Marcio Ogata, ex-editor-chefe de esporte da RedeTV

A última entrevista de Vanucci

Em junho de 2018, Vanucci concedeu sua última grande entrevista ao UOL. Os responsáveis pela conversa foram os jornalistas Gabriel Carneiro e Vanderlei Lima, para os quais o narrador desabafou a respeito da vontade de encerrar a carreira na TV Globo.

"Já há algum tempo eu tenho essa coisa formada na minha cabeça: eu nunca deveria ter saído da Globo. Lá é minha casa, é a casa em que eu aprendi tudo, que me recebeu, que me abriu as portas para a vida profissional.
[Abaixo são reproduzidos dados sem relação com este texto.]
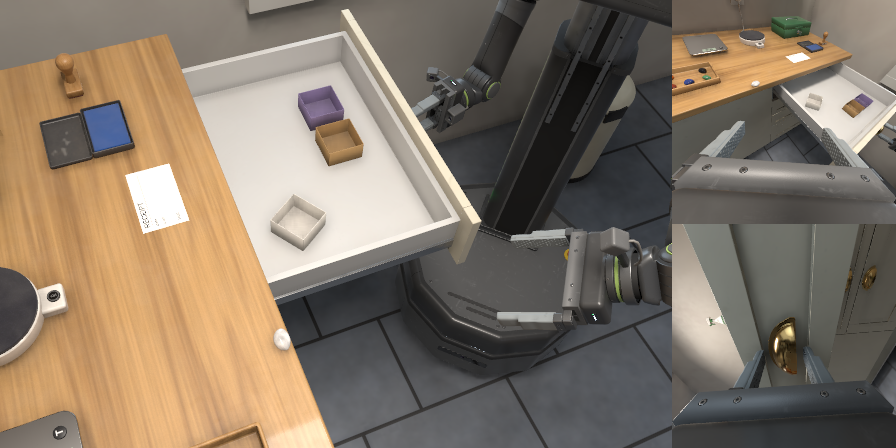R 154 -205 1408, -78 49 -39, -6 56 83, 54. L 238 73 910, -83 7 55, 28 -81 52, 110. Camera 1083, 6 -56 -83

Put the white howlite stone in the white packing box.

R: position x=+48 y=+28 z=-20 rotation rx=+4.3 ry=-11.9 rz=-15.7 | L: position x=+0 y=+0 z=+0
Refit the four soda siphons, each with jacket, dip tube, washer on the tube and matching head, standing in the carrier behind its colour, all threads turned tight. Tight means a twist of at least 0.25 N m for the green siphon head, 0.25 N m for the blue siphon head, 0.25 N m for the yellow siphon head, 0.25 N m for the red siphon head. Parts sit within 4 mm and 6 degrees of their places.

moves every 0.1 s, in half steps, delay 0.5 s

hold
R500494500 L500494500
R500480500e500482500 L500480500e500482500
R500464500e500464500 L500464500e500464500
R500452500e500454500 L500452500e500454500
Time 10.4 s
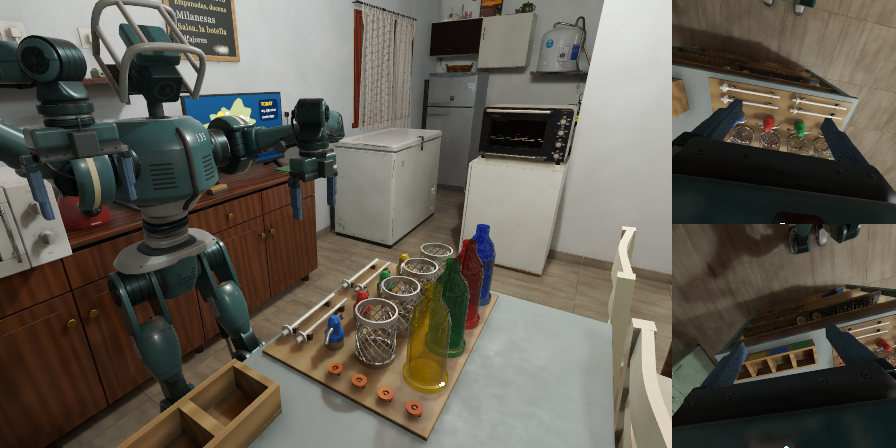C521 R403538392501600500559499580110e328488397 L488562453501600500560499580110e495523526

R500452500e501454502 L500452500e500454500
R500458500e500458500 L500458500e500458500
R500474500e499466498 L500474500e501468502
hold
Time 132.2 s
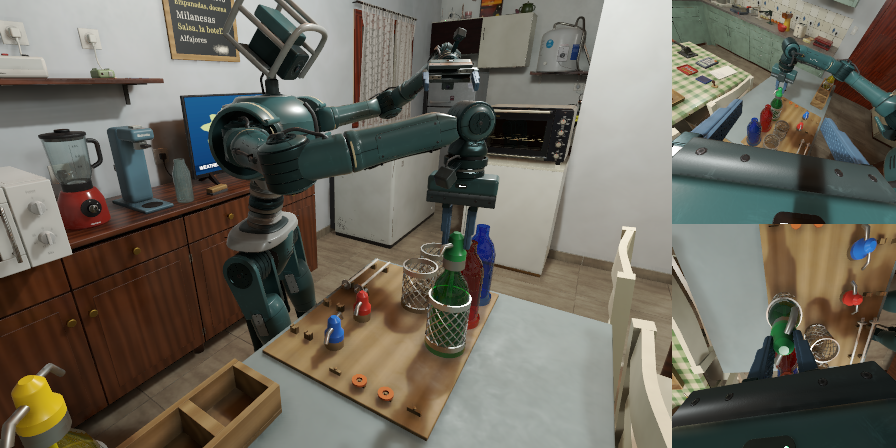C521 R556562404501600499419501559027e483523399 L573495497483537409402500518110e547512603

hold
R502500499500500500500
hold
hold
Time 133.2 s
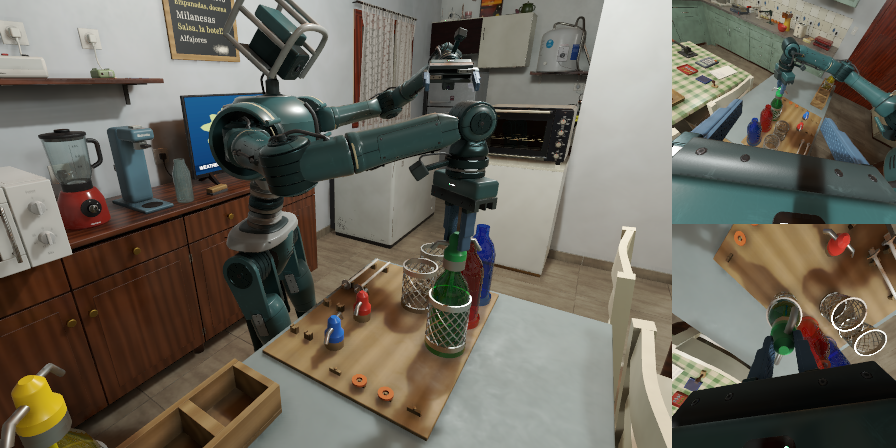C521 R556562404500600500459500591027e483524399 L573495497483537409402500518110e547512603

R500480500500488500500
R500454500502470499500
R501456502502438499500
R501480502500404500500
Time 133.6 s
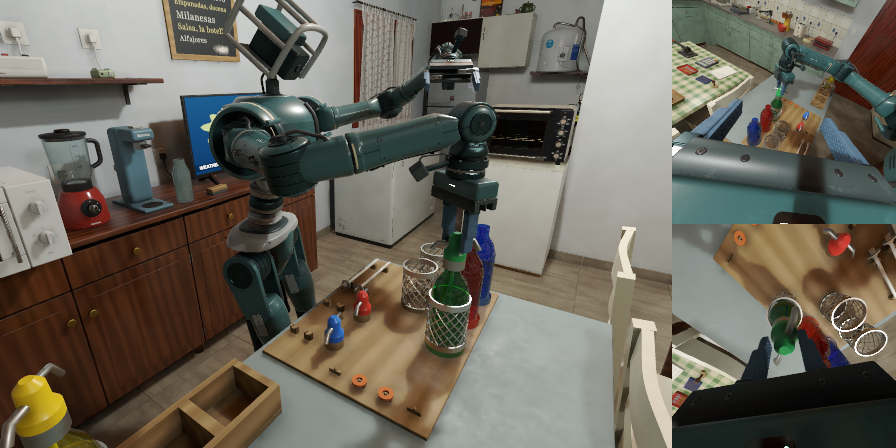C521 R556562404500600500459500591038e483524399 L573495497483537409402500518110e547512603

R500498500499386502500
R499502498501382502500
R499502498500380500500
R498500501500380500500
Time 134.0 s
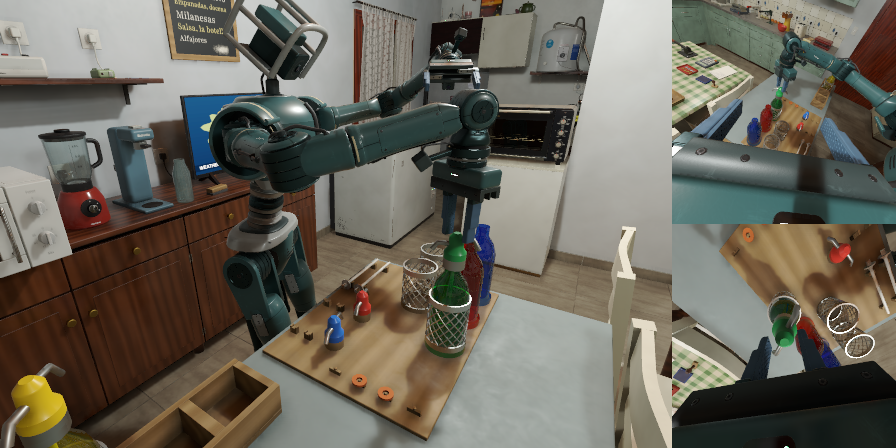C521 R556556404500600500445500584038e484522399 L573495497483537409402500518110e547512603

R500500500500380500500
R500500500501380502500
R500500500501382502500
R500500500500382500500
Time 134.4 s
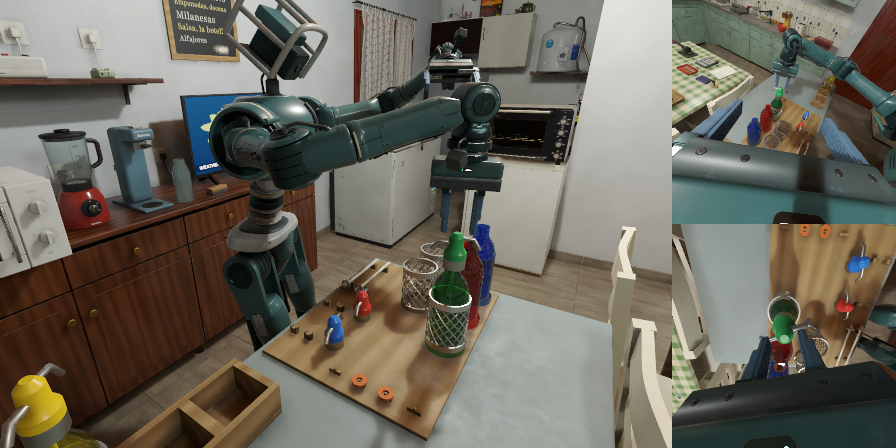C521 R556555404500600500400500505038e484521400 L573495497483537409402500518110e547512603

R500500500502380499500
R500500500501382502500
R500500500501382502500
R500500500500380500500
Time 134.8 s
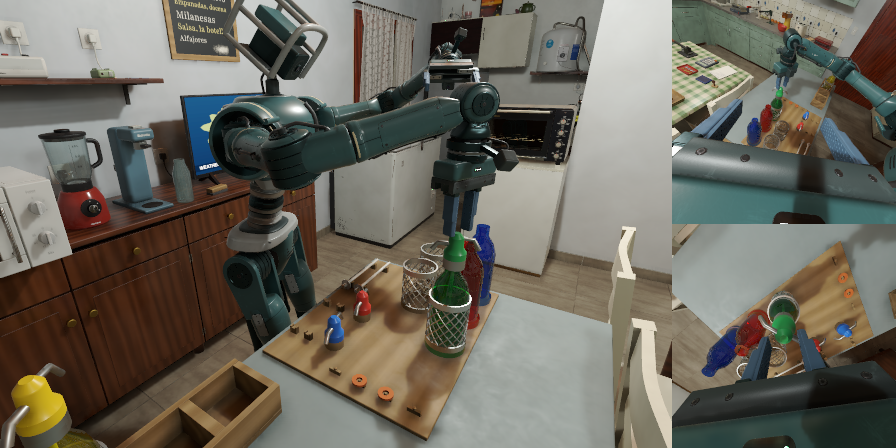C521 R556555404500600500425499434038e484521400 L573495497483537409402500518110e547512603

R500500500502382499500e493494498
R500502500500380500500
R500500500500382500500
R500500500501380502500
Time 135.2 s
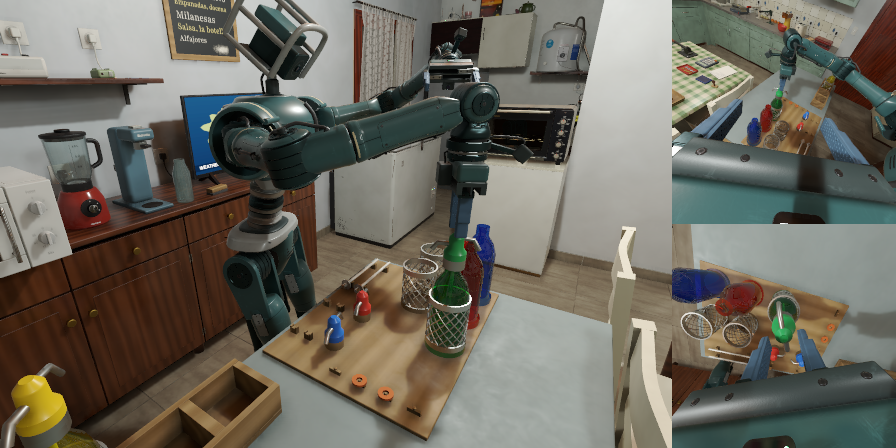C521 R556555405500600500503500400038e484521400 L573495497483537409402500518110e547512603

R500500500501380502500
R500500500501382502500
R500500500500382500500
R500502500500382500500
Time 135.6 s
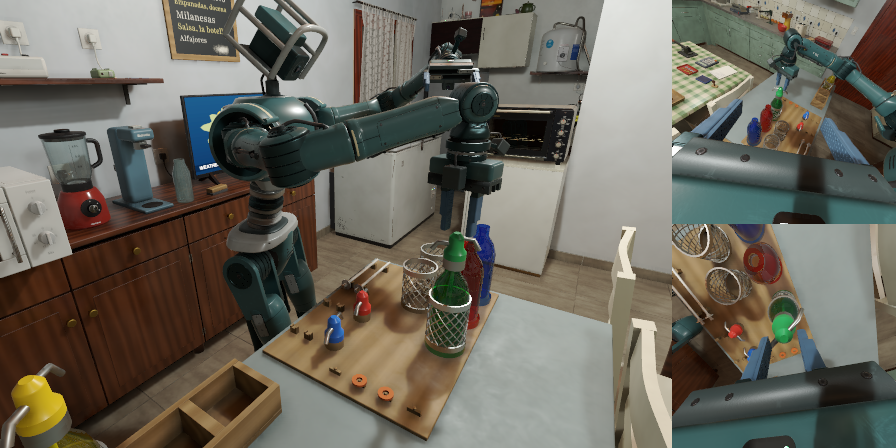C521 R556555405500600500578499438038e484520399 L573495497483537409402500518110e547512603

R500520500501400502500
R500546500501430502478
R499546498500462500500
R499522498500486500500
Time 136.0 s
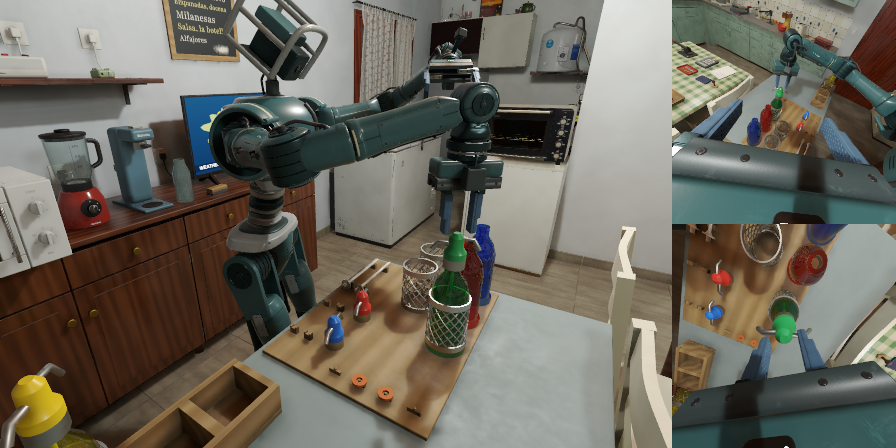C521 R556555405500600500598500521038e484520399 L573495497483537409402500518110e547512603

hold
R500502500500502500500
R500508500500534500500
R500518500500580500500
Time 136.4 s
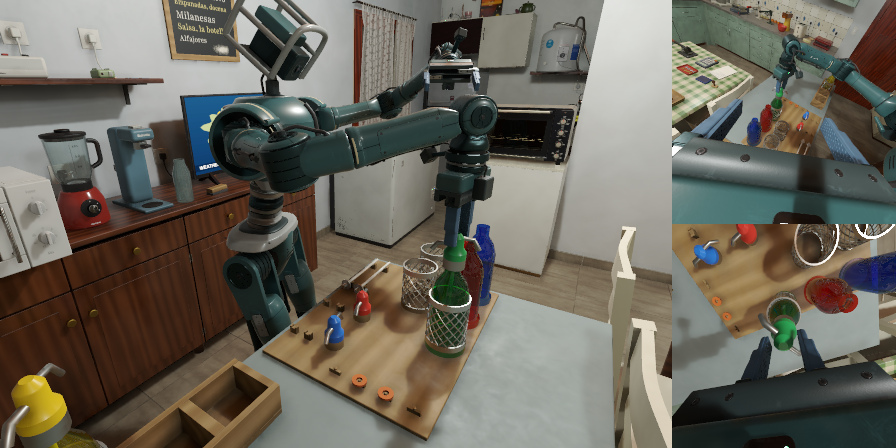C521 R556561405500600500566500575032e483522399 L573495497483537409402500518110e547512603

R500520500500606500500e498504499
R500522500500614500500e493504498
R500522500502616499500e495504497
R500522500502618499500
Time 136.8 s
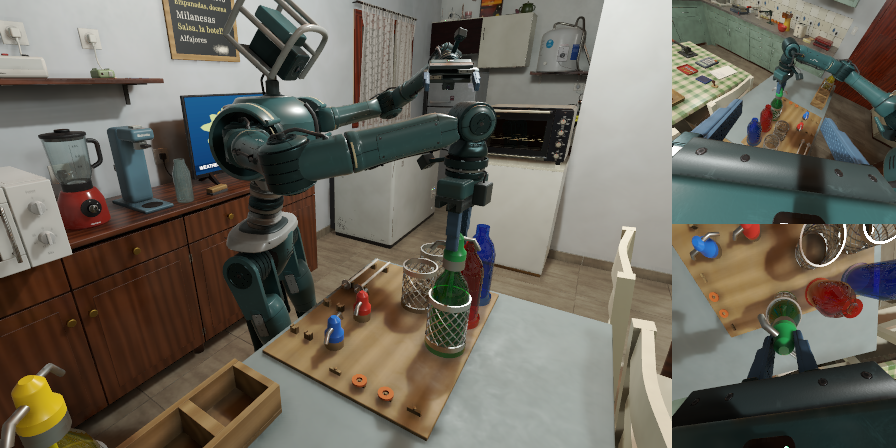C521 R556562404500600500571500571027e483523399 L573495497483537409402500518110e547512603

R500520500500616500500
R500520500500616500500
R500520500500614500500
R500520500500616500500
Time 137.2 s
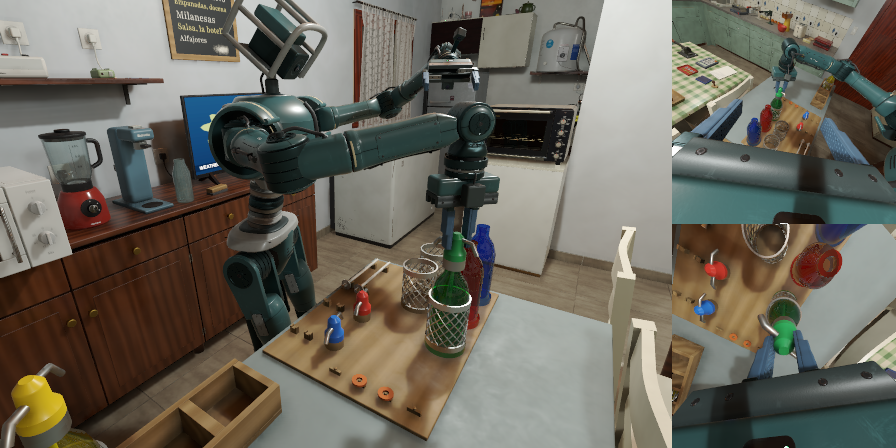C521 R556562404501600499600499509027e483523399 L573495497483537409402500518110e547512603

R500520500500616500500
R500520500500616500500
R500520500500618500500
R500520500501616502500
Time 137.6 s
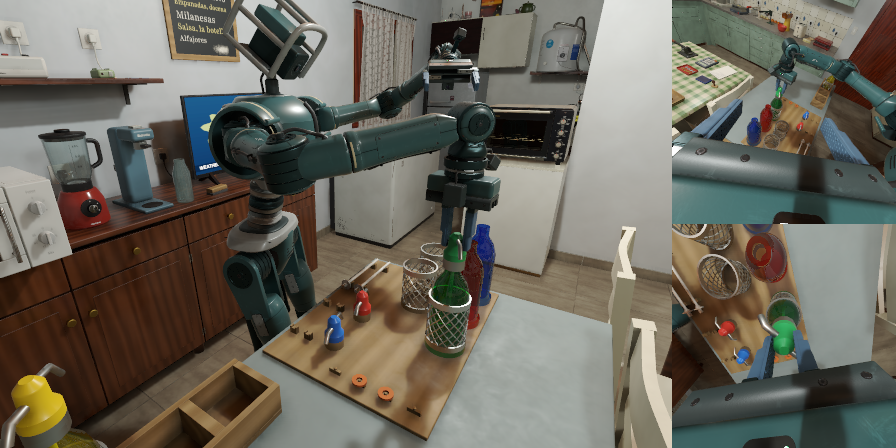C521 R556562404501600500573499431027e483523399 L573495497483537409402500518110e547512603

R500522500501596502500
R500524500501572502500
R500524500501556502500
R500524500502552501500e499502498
Eu deveria ter seguido o conselho da Marluce. Deveria ter ficado e não deveria ter me deslumbrado. Eu me arrependi", disse, à época.

O jornalista Gabriel Carneiro relembra o último encontro com o narrador:

"Minha entrevista com Fernando Vanucci em 2018 durou mais de duas horas. Eu e o Vanderlei deixamos o condomínio dele depois desse papo cheios de animação, ideias, insights e possíveis ganchos para a publicação da reportagem. Não sei o Vanderlei, mas eu também saí de lá com algo a mais que isso: uma impressão forte de mágoa no modo do Vanucci de falar e contar suas histórias. Parecia que ele estava sempre se defendendo, contra-atacando, lembrando o quanto foi top para rebater as polêmicas, provocações e imagens negativas. Era um homem que se irritava com dois comentários maldosos entre mil elogios. Na época, tentei passar para o texto essa reflexão de que os mais de 50 anos de carreira do Vanucci eram mais do que aqueles momentos. Não sei se consegui."